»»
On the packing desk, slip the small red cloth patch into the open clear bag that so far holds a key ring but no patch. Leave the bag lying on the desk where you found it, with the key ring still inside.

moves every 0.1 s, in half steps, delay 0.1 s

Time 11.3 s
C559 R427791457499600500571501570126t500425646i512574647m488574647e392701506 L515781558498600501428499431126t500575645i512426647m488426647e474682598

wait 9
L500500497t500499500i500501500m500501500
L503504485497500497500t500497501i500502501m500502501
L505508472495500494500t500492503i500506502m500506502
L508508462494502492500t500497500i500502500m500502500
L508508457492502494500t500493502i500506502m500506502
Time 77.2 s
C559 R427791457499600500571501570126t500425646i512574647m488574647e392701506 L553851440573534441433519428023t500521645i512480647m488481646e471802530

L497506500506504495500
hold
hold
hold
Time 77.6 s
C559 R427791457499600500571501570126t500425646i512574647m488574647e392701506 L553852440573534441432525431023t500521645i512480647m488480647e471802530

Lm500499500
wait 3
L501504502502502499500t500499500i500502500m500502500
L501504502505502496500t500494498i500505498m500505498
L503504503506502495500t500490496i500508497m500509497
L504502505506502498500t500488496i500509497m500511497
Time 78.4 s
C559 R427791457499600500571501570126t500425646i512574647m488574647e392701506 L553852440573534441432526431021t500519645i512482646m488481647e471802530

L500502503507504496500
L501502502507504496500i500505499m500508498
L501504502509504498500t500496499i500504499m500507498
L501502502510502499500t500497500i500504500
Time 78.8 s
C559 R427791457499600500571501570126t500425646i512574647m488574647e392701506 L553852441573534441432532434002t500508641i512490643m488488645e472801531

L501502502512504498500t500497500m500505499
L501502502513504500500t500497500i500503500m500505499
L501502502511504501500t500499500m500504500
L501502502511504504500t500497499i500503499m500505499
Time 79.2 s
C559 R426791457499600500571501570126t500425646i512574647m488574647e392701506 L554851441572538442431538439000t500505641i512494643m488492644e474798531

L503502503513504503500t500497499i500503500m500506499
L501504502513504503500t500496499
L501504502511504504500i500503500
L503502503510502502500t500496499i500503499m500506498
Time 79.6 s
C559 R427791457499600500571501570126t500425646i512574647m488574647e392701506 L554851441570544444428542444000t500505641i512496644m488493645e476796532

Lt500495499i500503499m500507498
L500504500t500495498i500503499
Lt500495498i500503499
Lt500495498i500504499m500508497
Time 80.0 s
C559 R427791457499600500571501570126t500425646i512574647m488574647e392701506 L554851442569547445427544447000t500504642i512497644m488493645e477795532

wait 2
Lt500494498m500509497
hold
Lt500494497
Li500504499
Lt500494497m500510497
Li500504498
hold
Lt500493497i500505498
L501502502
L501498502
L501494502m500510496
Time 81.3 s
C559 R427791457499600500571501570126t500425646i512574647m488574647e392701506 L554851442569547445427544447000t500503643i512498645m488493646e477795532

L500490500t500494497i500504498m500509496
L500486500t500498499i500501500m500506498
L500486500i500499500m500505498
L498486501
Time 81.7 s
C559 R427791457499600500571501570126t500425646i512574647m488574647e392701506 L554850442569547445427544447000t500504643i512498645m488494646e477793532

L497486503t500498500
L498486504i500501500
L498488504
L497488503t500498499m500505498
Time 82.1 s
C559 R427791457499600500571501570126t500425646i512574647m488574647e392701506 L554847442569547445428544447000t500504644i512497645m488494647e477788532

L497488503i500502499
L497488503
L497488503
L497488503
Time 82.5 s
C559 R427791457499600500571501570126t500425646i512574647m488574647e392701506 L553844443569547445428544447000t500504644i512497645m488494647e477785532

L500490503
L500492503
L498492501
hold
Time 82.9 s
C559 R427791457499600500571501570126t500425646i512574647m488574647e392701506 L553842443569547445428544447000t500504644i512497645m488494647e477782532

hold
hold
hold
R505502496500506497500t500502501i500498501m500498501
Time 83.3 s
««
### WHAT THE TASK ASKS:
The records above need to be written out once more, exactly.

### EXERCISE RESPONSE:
On the packing desk, slip the small red cloth patch into the open clear bag that so far holds a key ring but no patch. Leave the bag lying on the desk where you found it, with the key ring still inside.

moves every 0.1 s, in half steps, delay 0.1 s

Time 11.3 s
C559 R427791457499600500571501570126t500425646i512574647m488574647e392701506 L515781558498600501428499431126t500575645i512426647m488426647e474682598

wait 9
L500500497t500499500i500501500m500501500
L503504485497500497500t500497501i500502501m500502501
L505508472495500494500t500492503i500506502m500506502
L508508462494502492500t500497500i500502500m500502500
L508508457492502494500t500493502i500506502m500506502
Time 77.2 s
C559 R427791457499600500571501570126t500425646i512574647m488574647e392701506 L553851440573534441433519428023t500521645i512480647m488481646e471802530

L497506500506504495500
hold
hold
hold
Time 77.6 s
C559 R427791457499600500571501570126t500425646i512574647m488574647e392701506 L553852440573534441432525431023t500521645i512480647m488480647e471802530

Lm500499500
wait 3
L501504502502502499500t500499500i500502500m500502500
L501504502505502496500t500494498i500505498m500505498
L503504503506502495500t500490496i500508497m500509497
L504502505506502498500t500488496i500509497m500511497
Time 78.4 s
C559 R427791457499600500571501570126t500425646i512574647m488574647e392701506 L553852440573534441432526431021t500519645i512482646m488481647e471802530

L500502503507504496500
L501502502507504496500i500505499m500508498
L501504502509504498500t500496499i500504499m500507498
L501502502510502499500t500497500i500504500
Time 78.8 s
C559 R427791457499600500571501570126t500425646i512574647m488574647e392701506 L553852441573534441432532434002t500508641i512490643m488488645e472801531

L501502502512504498500t500497500m500505499
L501502502513504500500t500497500i500503500m500505499
L501502502511504501500t500499500m500504500
L501502502511504504500t500497499i500503499m500505499
Time 79.2 s
C559 R426791457499600500571501570126t500425646i512574647m488574647e392701506 L554851441572538442431538439000t500505641i512494643m488492644e474798531

L503502503513504503500t500497499i500503500m500506499
L501504502513504503500t500496499
L501504502511504504500i500503500
L503502503510502502500t500496499i500503499m500506498
Time 79.6 s
C559 R427791457499600500571501570126t500425646i512574647m488574647e392701506 L554851441570544444428542444000t500505641i512496644m488493645e476796532

Lt500495499i500503499m500507498
L500504500t500495498i500503499
Lt500495498i500503499
Lt500495498i500504499m500508497
Time 80.0 s
C559 R427791457499600500571501570126t500425646i512574647m488574647e392701506 L554851442569547445427544447000t500504642i512497644m488493645e477795532

wait 2
Lt500494498m500509497
hold
Lt500494497
Li500504499
Lt500494497m500510497
Li500504498
hold
Lt500493497i500505498
L501502502
L501498502
L501494502m500510496
Time 81.3 s
C559 R427791457499600500571501570126t500425646i512574647m488574647e392701506 L554851442569547445427544447000t500503643i512498645m488493646e477795532

L500490500t500494497i500504498m500509496
L500486500t500498499i500501500m500506498
L500486500i500499500m500505498
L498486501
Time 81.7 s
C559 R427791457499600500571501570126t500425646i512574647m488574647e392701506 L554850442569547445427544447000t500504643i512498645m488494646e477793532

L497486503t500498500
L498486504i500501500
L498488504
L497488503t500498499m500505498
Time 82.1 s
C559 R427791457499600500571501570126t500425646i512574647m488574647e392701506 L554847442569547445428544447000t500504644i512497645m488494647e477788532

L497488503i500502499
L497488503
L497488503
L497488503
Time 82.5 s
C559 R427791457499600500571501570126t500425646i512574647m488574647e392701506 L553844443569547445428544447000t500504644i512497645m488494647e477785532

L500490503
L500492503
L498492501
hold
Time 82.9 s
C559 R427791457499600500571501570126t500425646i512574647m488574647e392701506 L553842443569547445428544447000t500504644i512497645m488494647e477782532

hold
hold
hold
R505502496500506497500t500502501i500498501m500498501
Time 83.3 s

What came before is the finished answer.